I have not thought about the question what those UCM_n(X) are for some
concrete choice of X. I just want to add that this is very related to
something that we have discussed in Warsaw in the "round table/open
problems" session: Thorsten and I have proposed the open problem to show
that any HIT is equivalent to one where the path-constructors (i.e. all
constructors that do not construct points) are non-recursive (i.e. its
arguments have no quantification over the HIT that is currently
defined); this might be the case, but it might also be the case that
this statement needs to be weakened. I said we had an idea how to
formulate truncation operators without recursion (Truncation operators
seem to be a canonical choice of HITs with path-constructors that do use
recursion). I have then learnt that Floris van Doorn has already
implemented propositional truncation as non-recursive HIT in the new
proof assistant LEAN, his idea is to use
... UCM_-1 ( UCM_-1 ( UCM_-1 (X) ) ) ...
as ||X||_{-1}; I would expect that the higher truncations can be done in
a similar way (but it would probably be more tedious). The idea here is
to iterate UCM_-1 omega times.
This is not the same idea as the one of Thorsten and me, because we want
to use
... UCM'_2 (UCM'_1 (UCM'_0 (UCM'_{-1} (X)))) ...,
where UCM'_n(X) is a HIT with only two constructors with the property
that || UCM_n(X) ||_{n+1} is equivalent to || X ||_n; consequently, the
idea is to "move" the nontrivial stuff one level higher in every step.
This is basically an application of arXiv:1507.01150, while Floris'
formalization is on GitHub [*].
As far as I know, Egbert has also done something related (there has been
a discussion some days ago on this list).

Best regards,
Nicolai

[*]
https://github.com/fpvandoorn/leansnippets/blob/master/propositional_truncation.hlean

[Michael Shulman]

On Thu, Jul 16, 2015 at 8:50 PM, Nicolai Kraus <nicola...@gmail.com> wrote:
> (Truncation operators seem to be a canonical
> choice of HITs with path-constructors that do use recursion).

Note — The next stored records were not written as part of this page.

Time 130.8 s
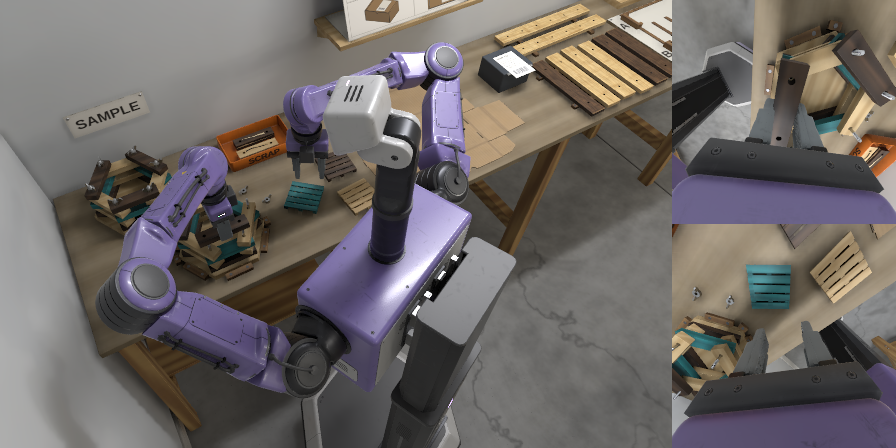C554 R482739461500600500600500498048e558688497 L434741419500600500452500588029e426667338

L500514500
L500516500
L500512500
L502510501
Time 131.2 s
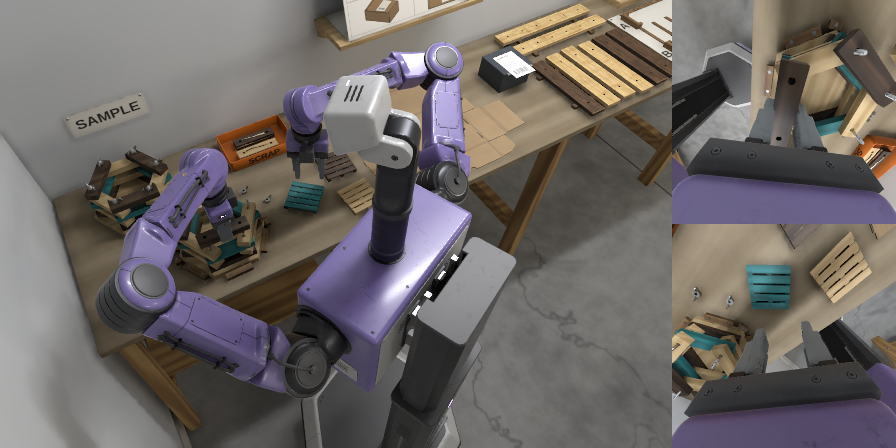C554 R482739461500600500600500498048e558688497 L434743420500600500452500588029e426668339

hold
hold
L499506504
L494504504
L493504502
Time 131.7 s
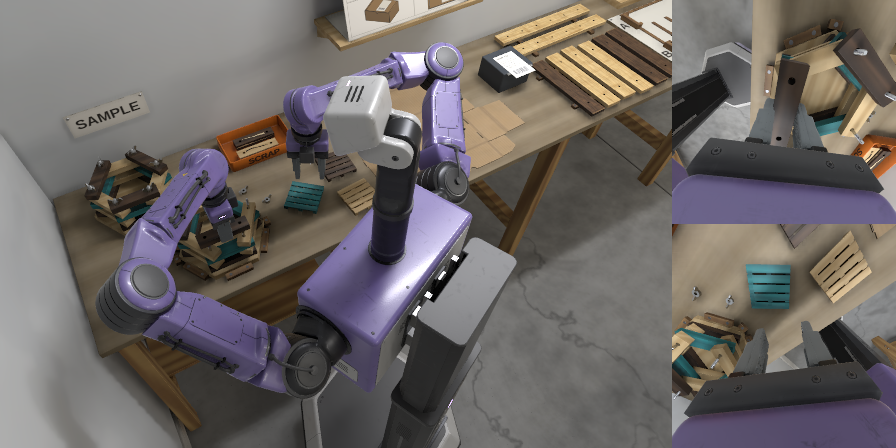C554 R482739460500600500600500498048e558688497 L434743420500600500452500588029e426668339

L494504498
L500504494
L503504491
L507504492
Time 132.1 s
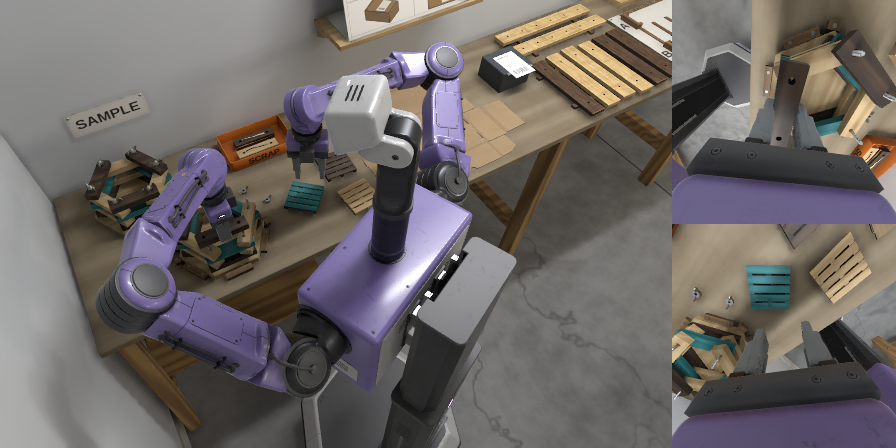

Another, more general, choice would be localizations. (The
n-truncation is the localization at the map S^{n+1} -> 1.)

> I have then
> learnt that Floris van Doorn has already implemented propositional
> truncation as non-recursive HIT in the new proof assistant LEAN, his idea is
> to use
> ... UCM_-1 ( UCM_-1 ( UCM_-1 (X) ) ) ...
> as ||X||_{-1}

This is really nice! I hope there will be a blog post or paper about it soon.

Mike

[Martin Escardo]

Yes, this is really nice and I am looking forward to seeing a blog post
and paper by Floris.

Another remark is that not only ||X|| is the colimit of the diagram

X->S(X)->S(S(X))->...

as Nicolai says above and Floris has shown, but also this gives a notion
of coherently constant map, namely a cocone for this diagram, as
emphasized by Nicolas Tabareau during the HoTT/UF workshop, such that a
a map X->A factors through ||X|| if and only if it is coherently constant.

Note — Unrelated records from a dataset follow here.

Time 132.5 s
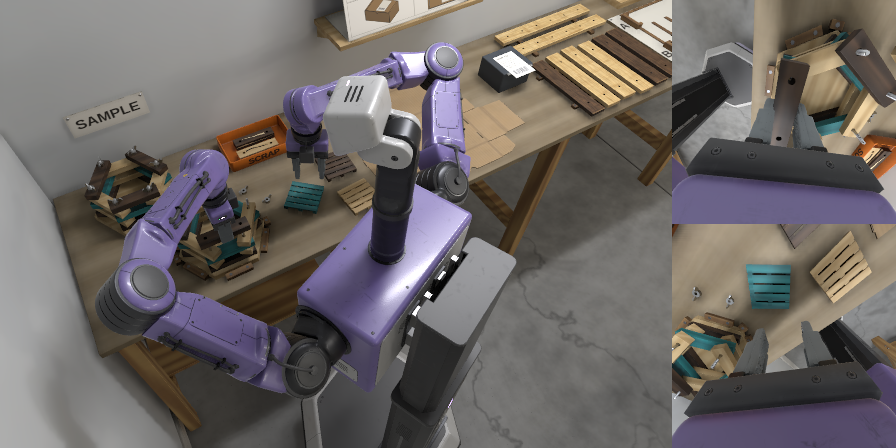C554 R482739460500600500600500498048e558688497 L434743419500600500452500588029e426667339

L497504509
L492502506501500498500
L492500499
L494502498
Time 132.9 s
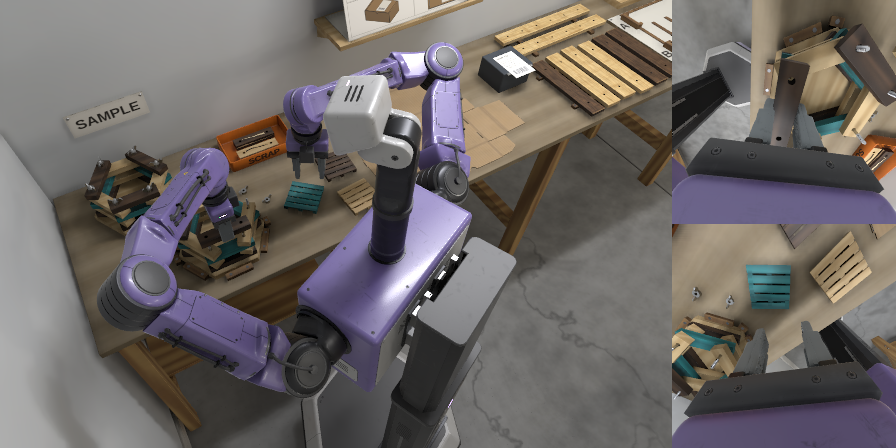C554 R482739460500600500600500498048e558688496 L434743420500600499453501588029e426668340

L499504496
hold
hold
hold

Also, as emphasized by some people in various discussions during and
after the workshop, this is an example where infinitely many coherences
can be given in HoTT.

Martin

[Andrej Bauer]

On Fri, Jul 17, 2015 at 12:52 AM, Gershom B <gers...@gmail.com> wrote:
> More easily, S(2) is a point with three loops, S(3) is a point with
> seven loops, and for any finite set N, it seems S(N) should be a point
> with N^2-1 loops.

In what sense are you counting anything here?

When you say that S(2) is a point with "three loops", are you actually
counting the generators of the loop spaces? If there is a loop l,
don't you get l^n for every n? Or are you saying that there's an
equation l^3 = id?

A more subtle question is whether you're counting the loops internally
or externally. If internally, then you need to prove a statement such
as "the loop space is equivalent to unit + unit + unit". If it's
exernal, then what are you counting? If this were category theory you
could say "global points" or some such, but it's not.

With kind regards,

Andrej

[Peter LeFanu Lumsdaine]

I would read it as “…equivalent to the type generated by a point with k loops,” i.e. a statement about generators of the loop space; so as such, certainly an internal statement.  And I’d agree with Mike’s correction of the formula as n^2 – n + 1.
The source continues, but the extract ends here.